– Ты, Маша, смотри, заходи к нам, почаще заходи, и матери скажи, чтоб заходила, – вымолвила Прасковья, увлекая девушку в дальний угол, как будто все сказанное ею и то, что впереди предстояло, требовало величайшей тайны, – она как последний раз к нам приходила, Катерина-то, оченно сокрушалась насчет пряжи, – подхватила хозяйка Андрея, – так скажи ей, касатушка, льном, скажи, теперь раздобылись… Пущай придет, возьмет. Ну, вот также, коли потребуется донец и веретена – у нас все это есть; скажи либо сама зайди; либо ее пришли, касатушка… Дело наше такое соседское, в чем я ей послужу, в чем она мне.
– Спасибо, тетушка Прасковья, век, кажись, должны мы тебя помнить, – вымолвила Маша, стирая ладонью слезы.
– Так-то, родная! Ну, господь с тобою! Смотри же, скажи обо всем матери-то… Да сама-то, смотри, заходи к нам.
Прасковья и ребятишки проводили Машу за околицу; тут они простились еще раз, наказали девушке заглядывать к ним почаще и оставили ее одну на дороге к степной мазанке.

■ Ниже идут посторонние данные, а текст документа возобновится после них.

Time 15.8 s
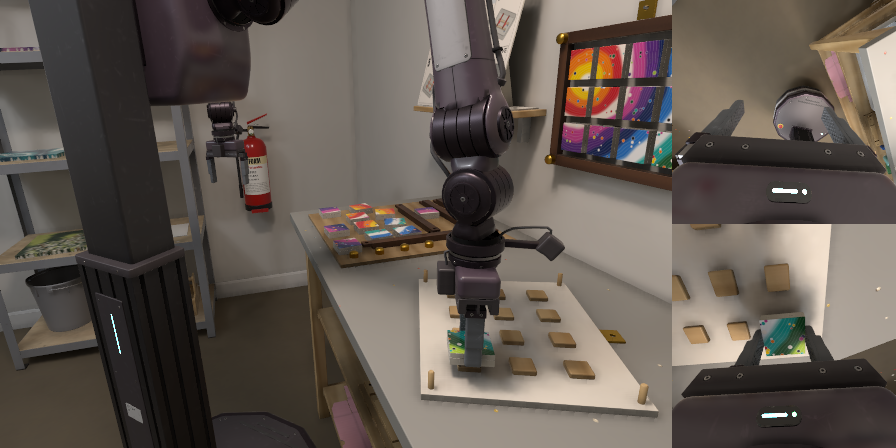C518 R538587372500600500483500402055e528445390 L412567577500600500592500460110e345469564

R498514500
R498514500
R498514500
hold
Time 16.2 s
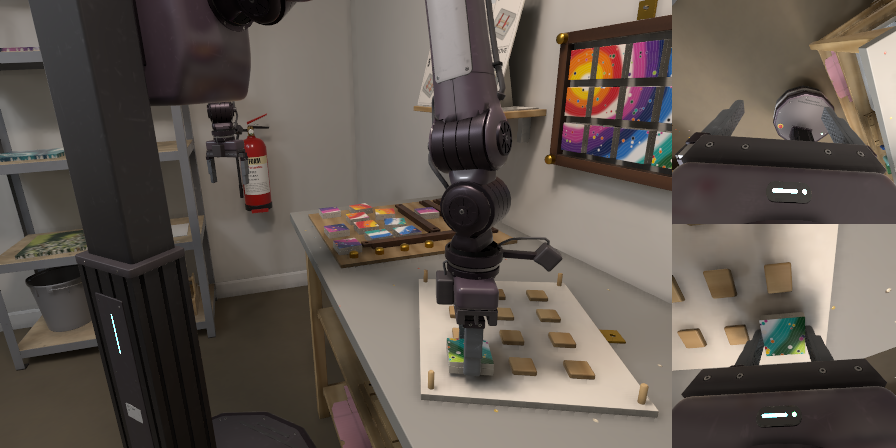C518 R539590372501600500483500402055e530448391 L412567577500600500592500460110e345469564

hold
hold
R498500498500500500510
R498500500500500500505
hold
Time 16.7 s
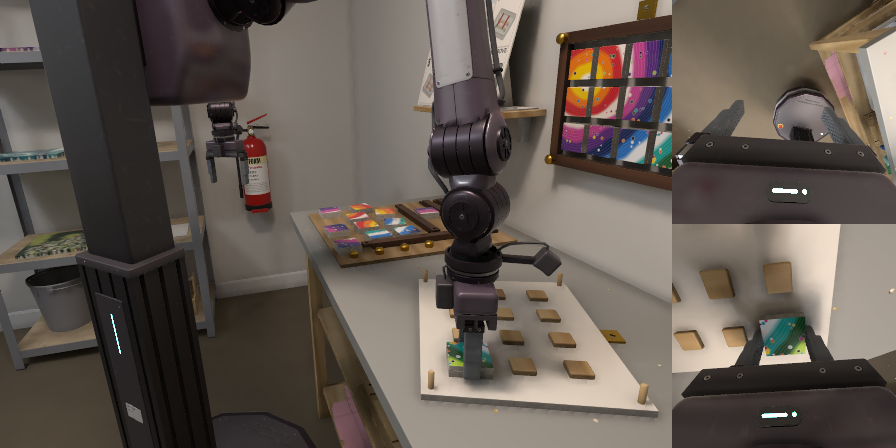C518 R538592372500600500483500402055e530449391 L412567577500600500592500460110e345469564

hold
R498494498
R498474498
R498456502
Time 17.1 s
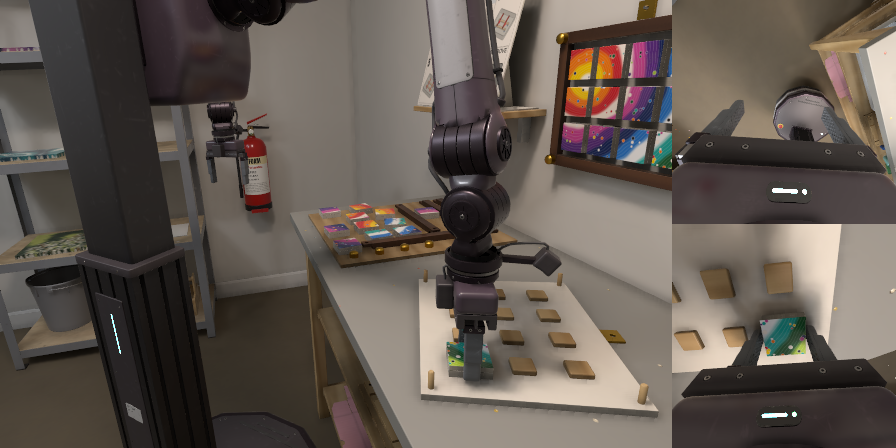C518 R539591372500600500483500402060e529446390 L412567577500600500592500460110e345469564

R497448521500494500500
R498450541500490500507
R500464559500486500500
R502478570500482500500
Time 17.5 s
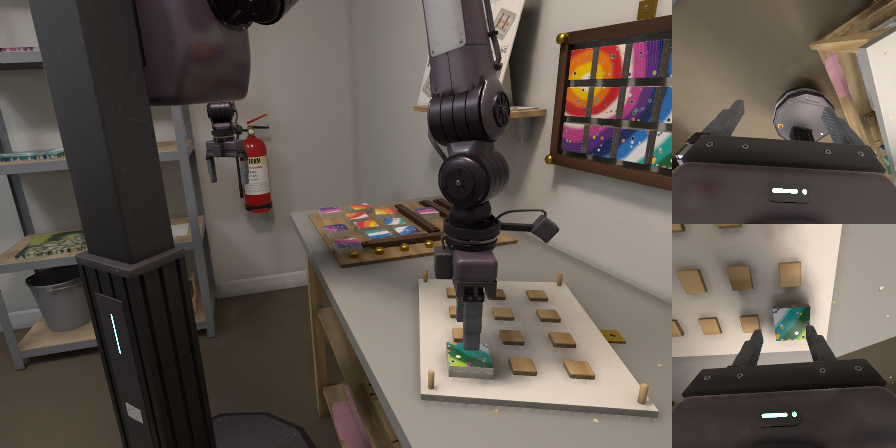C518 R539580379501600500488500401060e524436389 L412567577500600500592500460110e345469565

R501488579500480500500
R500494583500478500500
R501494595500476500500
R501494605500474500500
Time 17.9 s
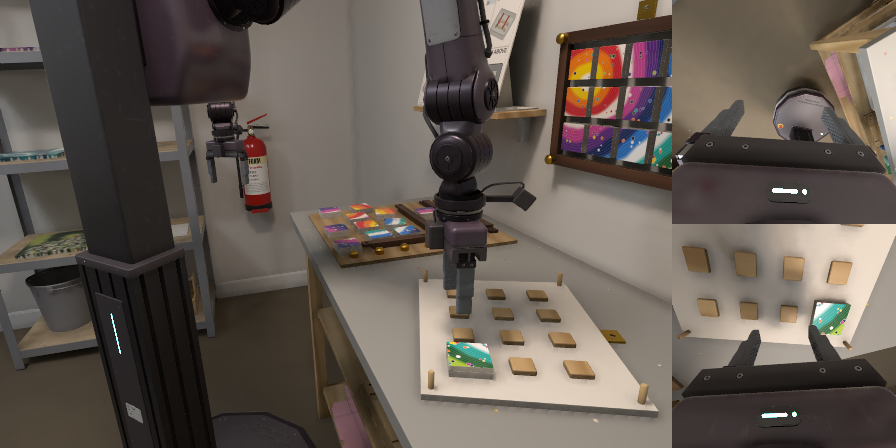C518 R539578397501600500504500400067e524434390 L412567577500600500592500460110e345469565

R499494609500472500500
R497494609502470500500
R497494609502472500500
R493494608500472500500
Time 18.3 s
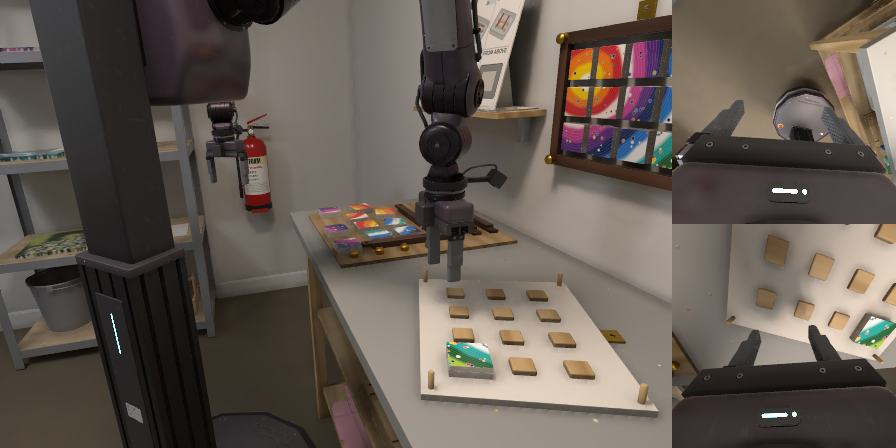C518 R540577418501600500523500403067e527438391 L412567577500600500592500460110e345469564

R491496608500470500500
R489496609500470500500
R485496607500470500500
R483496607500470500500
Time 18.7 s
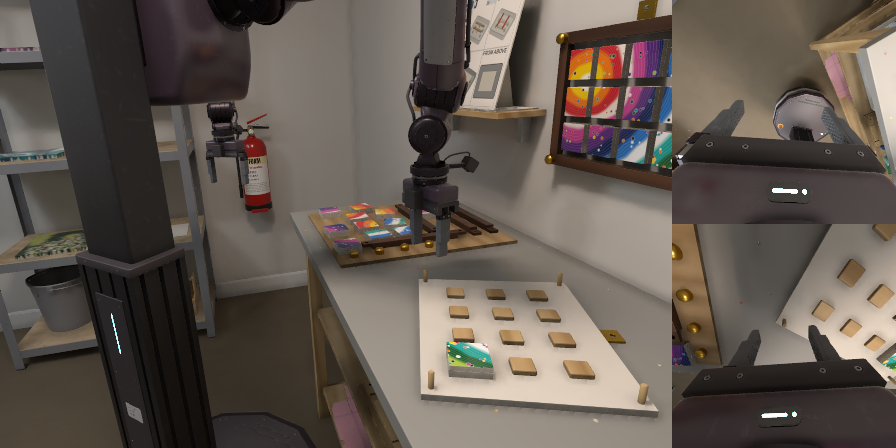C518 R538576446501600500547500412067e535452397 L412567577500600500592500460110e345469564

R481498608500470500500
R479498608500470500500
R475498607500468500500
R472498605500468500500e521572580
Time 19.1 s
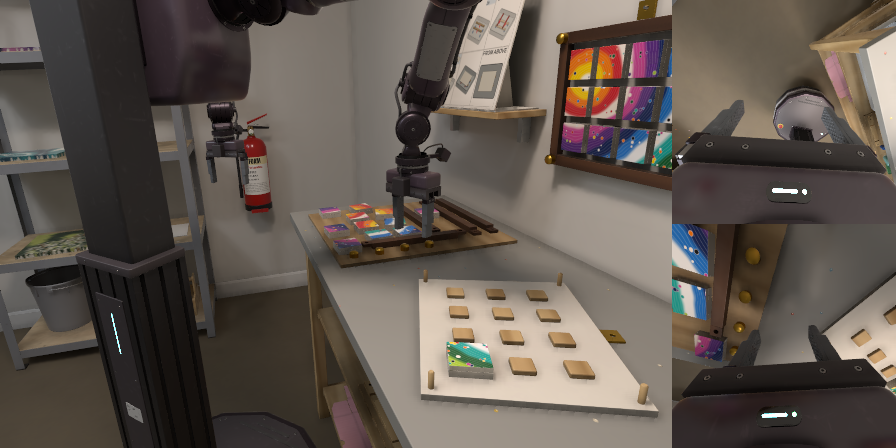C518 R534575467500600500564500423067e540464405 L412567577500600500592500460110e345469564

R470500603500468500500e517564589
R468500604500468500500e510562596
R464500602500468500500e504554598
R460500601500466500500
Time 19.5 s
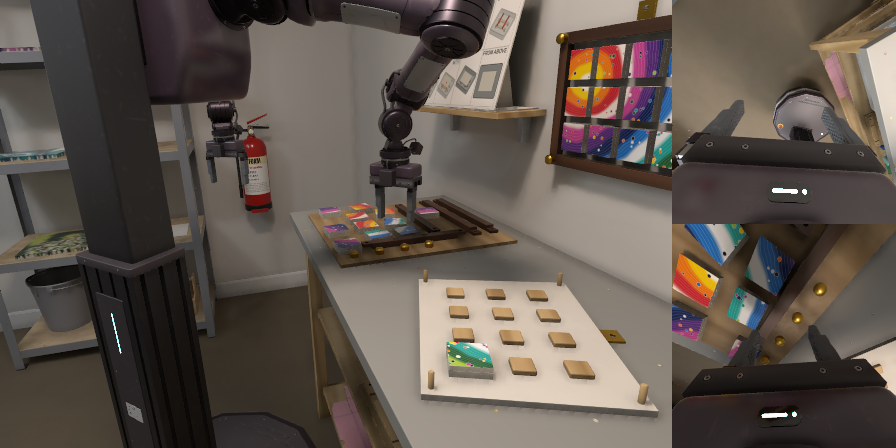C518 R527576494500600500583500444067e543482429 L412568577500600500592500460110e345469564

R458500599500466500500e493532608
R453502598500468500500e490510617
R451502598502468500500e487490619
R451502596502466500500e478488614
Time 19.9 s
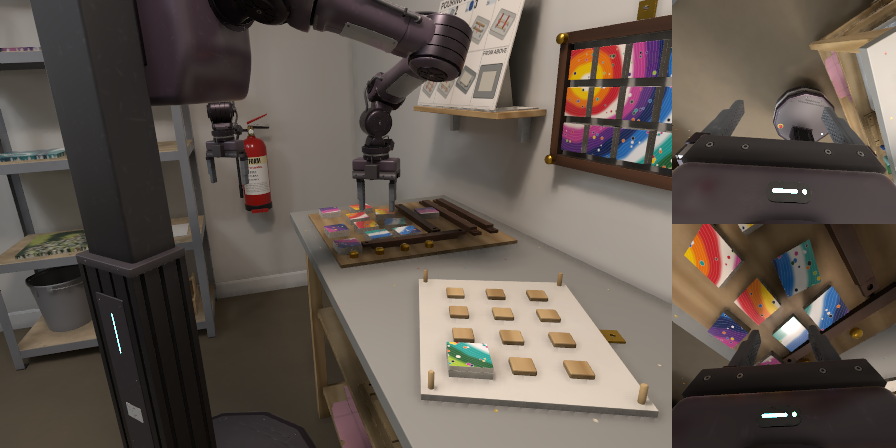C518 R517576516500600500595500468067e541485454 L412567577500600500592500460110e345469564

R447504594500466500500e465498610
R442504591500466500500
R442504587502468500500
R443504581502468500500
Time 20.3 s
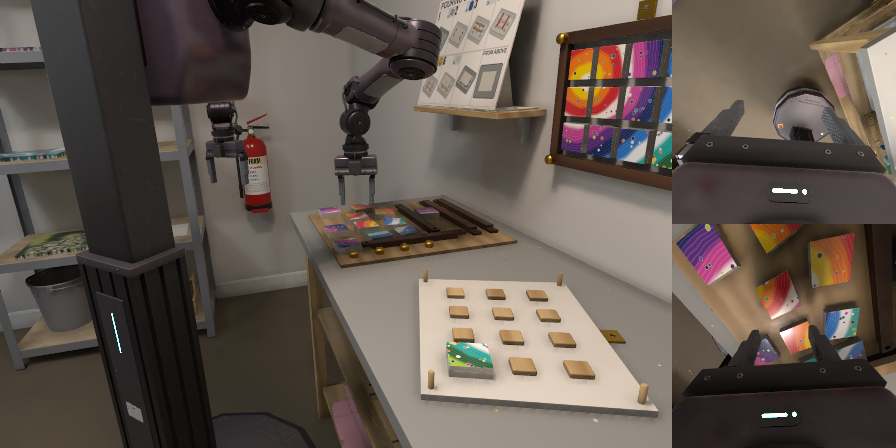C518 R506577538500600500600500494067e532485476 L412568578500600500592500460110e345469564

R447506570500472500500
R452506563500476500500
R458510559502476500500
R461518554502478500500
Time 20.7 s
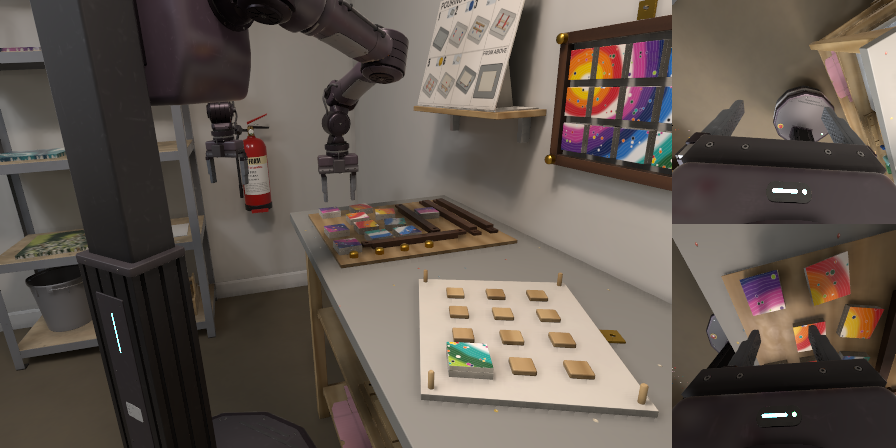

Вечер был чудесный, один из тех ясных, блестящих вечеров, которые являются в исходе осени перед порою дождей и ненастья. Куда ни обращаешь взор, всюду как будто встречаешь быстро удаляющийся образ лета, которое время от времени оборачивается назад и бросает прощальную, меланхолически-задумчивую улыбку. Воздух, освеженный холодными утренниками и зорями, освобожденный от земных испарений первыми легкими морозцами, получает остроту и звонкость и живительно возбуждает нервы; небо уходит как будто выше в глубину и не омрачается ни одной тучкой; побледневшее солнце светит как-то боком, но косвенные, похолодевшие лучи его сообщают всем предметам необыкновенный блеск и яркость, особенно по вечерам, когда лучи делаются еще наклоннее; деревья с пожелтевшими листьями стоят от маковки до корня все золотые, как в сказках; бледножелтое жнивье принимает янтарный отлив; поля и степь охватываются пурпуром и темною, густою лазурью. Кровли отдаленных избушек, черные, сухие ветви дубов, опустелые скворечницы и колодезные шесты четкими линиями обозначаются теперь в чистом небе, как бы проникнутом зеленоватою сквозниною. Яркость красок заменяет теперь звуки, заменяет оживление и деятельность природы. Большая часть птиц уже улетела; по дорогам между полями не раздается скрипа телег, тяжело навьюченных снопами; к нему не присоединяются ни ржание жеребенка, ни голоса и песни возвращающихся жниц и косарей. Земля как будто кончила свое дело, отдала посильные дары свои человеку и отдыхает. Тишина на земле и в небе ничем не нарушается; изредка в ясной глубине небесного свода покажется линия чуть видных, двигающихся к югу точек, журавлиный крик разнесется далеко в звонком воздухе, в ответ ему из ближайшей деревушки раздадутся радостные детские восклицания, и снова оживленная на миг окрестность погружается в сонливое, задумчивое молчание. Но Маша оставалась совершенно равнодушною к чудному вечеру, который обнимал степь; она ни разу не взглянула на ясное небо, ни разу не обернулась, чтобы полюбоваться солнечным закатом: она охотно променяла бы теперь всю прелесть природы на меру картофеля, на куль муки, в которых так крепко нуждалось ее семейство.